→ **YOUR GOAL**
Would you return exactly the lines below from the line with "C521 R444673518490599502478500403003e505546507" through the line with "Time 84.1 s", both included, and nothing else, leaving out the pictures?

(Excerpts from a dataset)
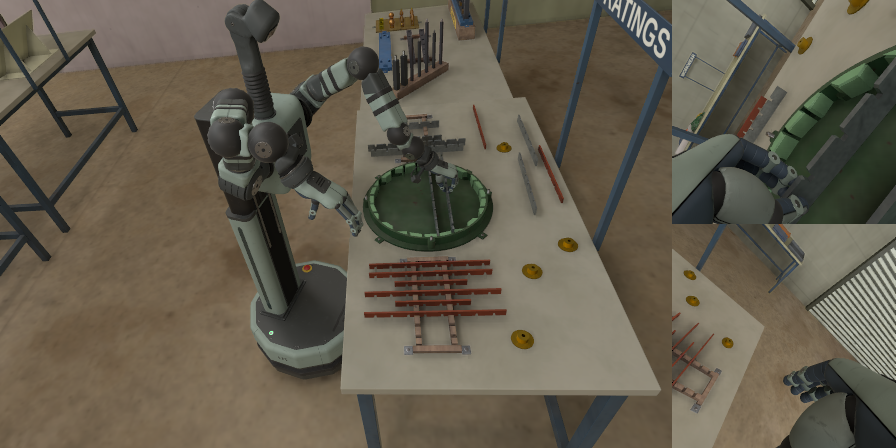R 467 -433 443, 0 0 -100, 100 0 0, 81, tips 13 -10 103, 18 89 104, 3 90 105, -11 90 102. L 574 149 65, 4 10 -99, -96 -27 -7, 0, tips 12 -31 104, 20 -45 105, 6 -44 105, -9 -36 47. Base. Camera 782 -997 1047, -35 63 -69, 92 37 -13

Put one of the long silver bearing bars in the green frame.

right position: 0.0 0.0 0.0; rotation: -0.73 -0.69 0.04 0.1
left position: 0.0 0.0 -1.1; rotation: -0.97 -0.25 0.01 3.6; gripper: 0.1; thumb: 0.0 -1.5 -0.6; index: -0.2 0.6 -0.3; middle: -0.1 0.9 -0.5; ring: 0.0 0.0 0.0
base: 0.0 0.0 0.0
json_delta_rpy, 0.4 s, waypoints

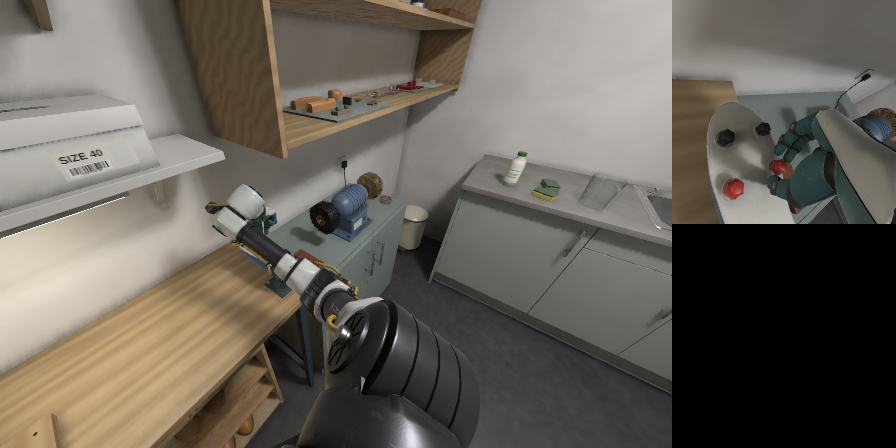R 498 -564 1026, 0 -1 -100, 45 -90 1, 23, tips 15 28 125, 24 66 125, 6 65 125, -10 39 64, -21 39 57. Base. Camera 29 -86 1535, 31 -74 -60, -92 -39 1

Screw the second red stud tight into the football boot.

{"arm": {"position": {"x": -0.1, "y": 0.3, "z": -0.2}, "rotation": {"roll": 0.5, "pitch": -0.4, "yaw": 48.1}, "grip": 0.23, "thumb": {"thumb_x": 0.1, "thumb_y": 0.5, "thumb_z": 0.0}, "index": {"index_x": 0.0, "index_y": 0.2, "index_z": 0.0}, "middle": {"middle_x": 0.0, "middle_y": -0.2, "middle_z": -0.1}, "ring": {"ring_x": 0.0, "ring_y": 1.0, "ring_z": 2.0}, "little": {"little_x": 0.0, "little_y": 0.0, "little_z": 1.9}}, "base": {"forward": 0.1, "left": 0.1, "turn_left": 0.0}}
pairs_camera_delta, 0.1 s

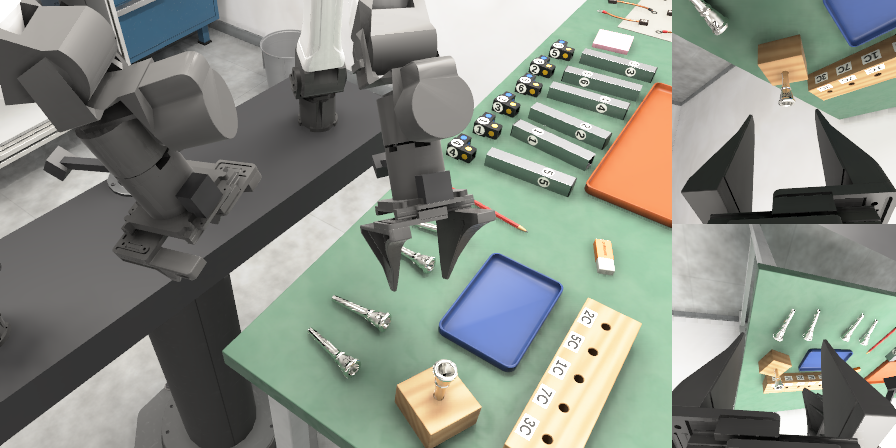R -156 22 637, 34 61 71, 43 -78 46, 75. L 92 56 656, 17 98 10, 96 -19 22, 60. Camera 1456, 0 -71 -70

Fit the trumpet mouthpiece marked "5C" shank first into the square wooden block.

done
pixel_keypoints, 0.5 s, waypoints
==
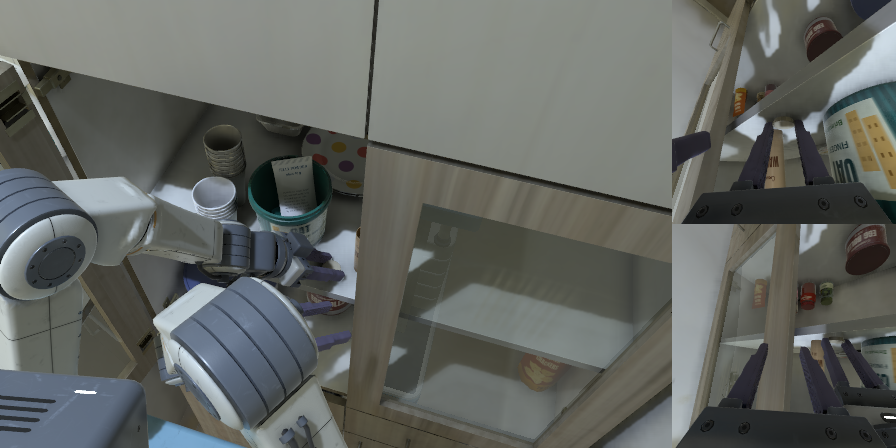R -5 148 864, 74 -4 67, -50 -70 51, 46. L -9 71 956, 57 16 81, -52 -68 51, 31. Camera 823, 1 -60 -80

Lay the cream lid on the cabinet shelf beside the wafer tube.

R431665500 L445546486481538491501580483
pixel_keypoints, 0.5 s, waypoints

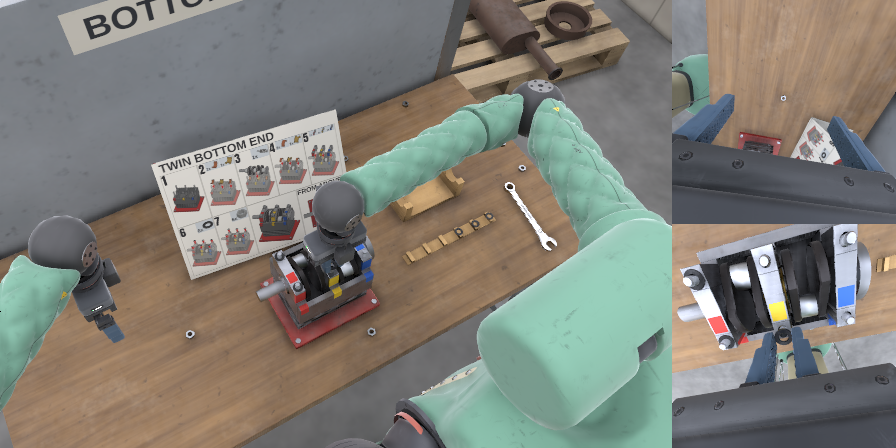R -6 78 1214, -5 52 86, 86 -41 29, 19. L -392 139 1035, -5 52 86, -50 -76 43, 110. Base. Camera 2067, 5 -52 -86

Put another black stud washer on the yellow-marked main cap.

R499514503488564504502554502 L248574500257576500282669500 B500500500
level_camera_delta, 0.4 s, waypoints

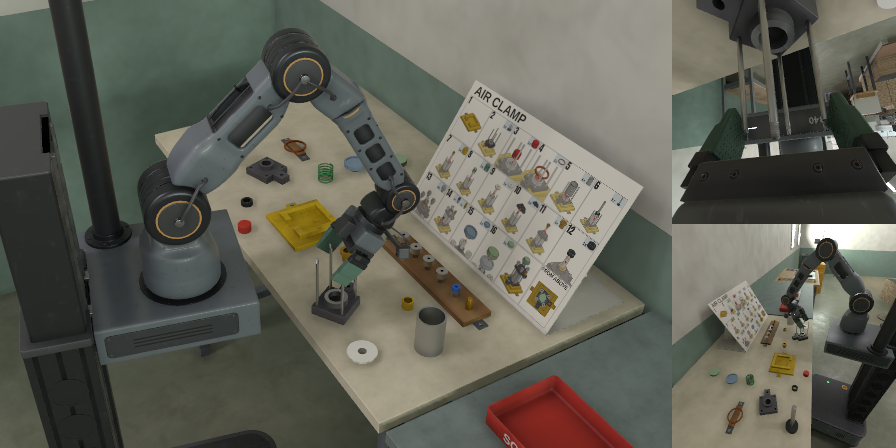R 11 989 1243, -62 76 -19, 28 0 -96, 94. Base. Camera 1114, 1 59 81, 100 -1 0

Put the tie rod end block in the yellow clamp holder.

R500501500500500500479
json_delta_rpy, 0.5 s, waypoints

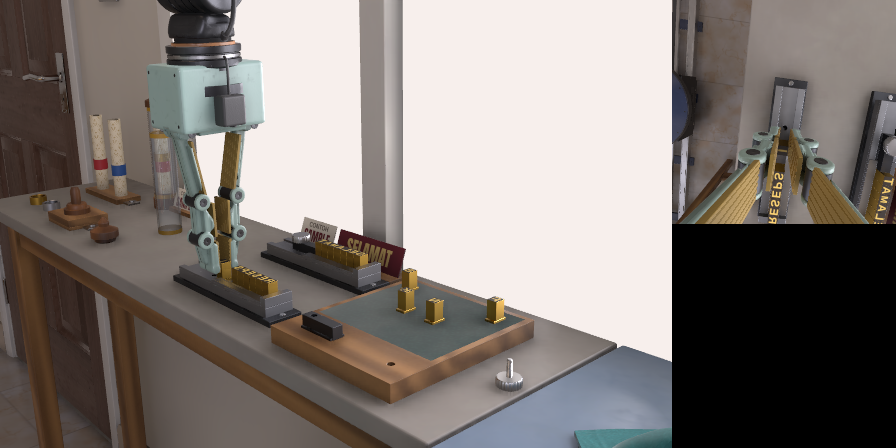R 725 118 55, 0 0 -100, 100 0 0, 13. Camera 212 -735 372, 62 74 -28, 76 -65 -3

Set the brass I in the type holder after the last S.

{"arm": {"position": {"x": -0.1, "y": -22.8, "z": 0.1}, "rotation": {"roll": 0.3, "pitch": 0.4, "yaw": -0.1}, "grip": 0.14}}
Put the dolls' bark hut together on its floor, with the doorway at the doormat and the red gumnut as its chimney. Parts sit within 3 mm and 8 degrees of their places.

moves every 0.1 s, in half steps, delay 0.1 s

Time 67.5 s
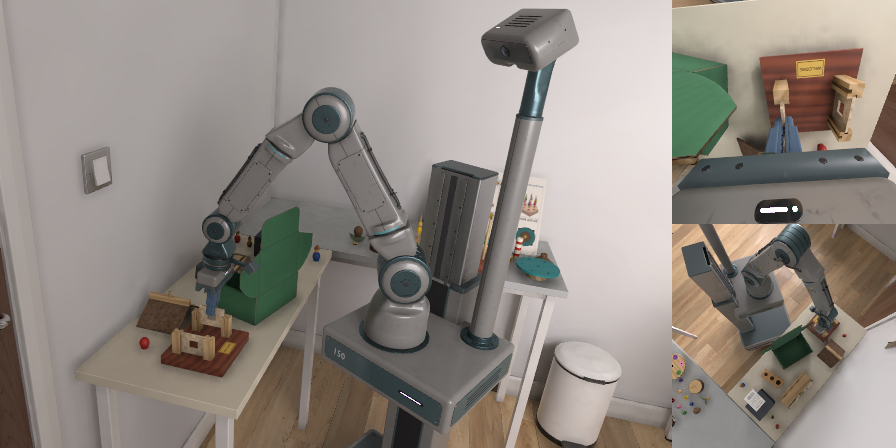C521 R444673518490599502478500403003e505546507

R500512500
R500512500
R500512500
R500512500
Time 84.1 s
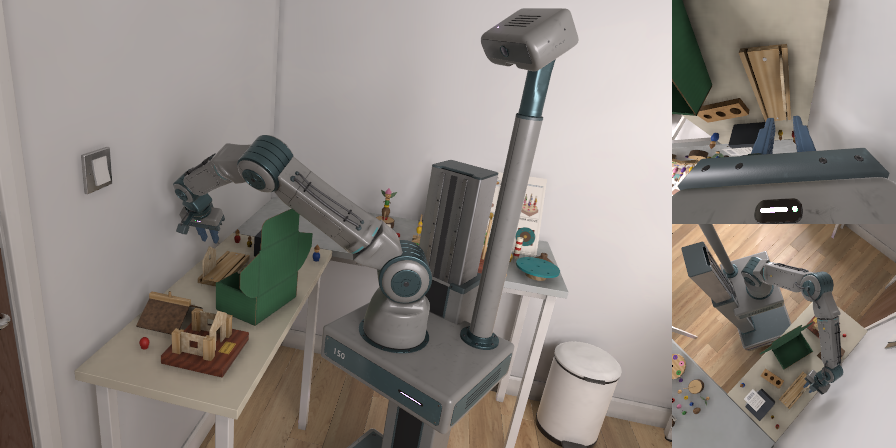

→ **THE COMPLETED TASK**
C521 R444673518490599502478500403003e505546507

R500512500
R500512500
R500512500
R500512500
Time 84.1 s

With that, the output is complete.